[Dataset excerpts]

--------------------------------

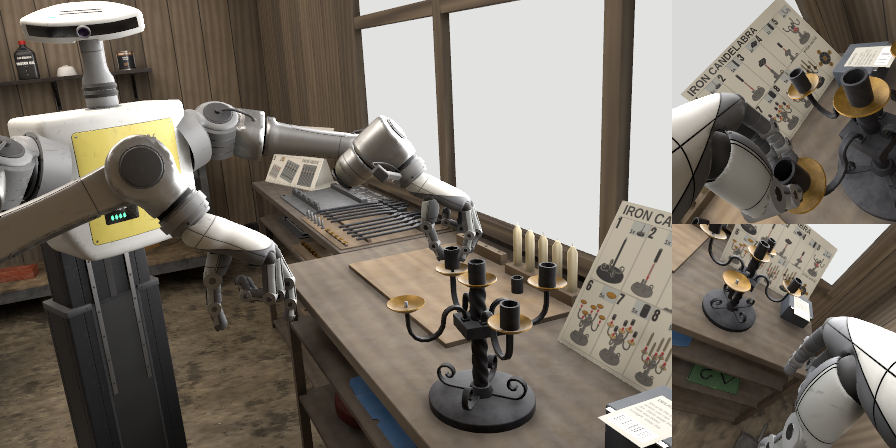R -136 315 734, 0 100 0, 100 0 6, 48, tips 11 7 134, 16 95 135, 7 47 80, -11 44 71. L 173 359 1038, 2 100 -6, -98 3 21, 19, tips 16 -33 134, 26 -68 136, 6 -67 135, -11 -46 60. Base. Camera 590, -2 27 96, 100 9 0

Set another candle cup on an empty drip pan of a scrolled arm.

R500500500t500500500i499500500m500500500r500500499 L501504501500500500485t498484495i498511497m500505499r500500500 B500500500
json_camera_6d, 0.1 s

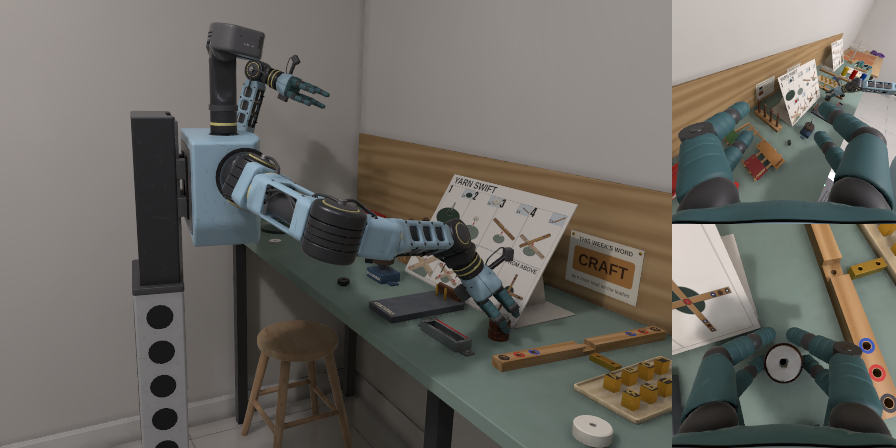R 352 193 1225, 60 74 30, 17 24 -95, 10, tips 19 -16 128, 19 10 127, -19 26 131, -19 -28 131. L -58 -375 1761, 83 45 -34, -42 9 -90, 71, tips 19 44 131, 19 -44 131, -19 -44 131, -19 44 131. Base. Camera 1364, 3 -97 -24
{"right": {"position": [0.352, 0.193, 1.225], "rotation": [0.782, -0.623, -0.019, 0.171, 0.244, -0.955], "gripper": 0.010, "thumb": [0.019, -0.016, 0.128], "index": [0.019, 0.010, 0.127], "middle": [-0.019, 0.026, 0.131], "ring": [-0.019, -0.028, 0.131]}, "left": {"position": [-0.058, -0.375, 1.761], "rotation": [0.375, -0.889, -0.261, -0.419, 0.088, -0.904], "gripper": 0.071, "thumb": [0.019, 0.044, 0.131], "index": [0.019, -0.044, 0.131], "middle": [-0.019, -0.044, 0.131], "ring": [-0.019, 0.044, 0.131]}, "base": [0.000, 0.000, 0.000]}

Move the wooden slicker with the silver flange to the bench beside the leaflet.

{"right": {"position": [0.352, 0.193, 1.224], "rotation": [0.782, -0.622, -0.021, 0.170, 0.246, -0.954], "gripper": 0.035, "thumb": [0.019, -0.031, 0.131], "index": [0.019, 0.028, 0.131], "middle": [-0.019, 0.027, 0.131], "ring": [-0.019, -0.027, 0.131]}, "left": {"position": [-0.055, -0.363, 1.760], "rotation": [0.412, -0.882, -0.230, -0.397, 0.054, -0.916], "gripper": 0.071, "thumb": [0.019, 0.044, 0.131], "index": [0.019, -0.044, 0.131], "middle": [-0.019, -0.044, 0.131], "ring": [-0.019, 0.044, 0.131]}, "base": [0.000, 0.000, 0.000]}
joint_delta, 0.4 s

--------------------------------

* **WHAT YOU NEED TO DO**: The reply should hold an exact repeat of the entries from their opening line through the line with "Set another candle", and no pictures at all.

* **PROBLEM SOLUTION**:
R -136 315 734, 0 100 0, 100 0 6, 48, tips 11 7 134, 16 95 135, 7 47 80, -11 44 71. L 173 359 1038, 2 100 -6, -98 3 21, 19, tips 16 -33 134, 26 -68 136, 6 -67 135, -11 -46 60. Base. Camera 590, -2 27 96, 100 9 0

Set another candle cup on an empty drip pan of a scrolled arm.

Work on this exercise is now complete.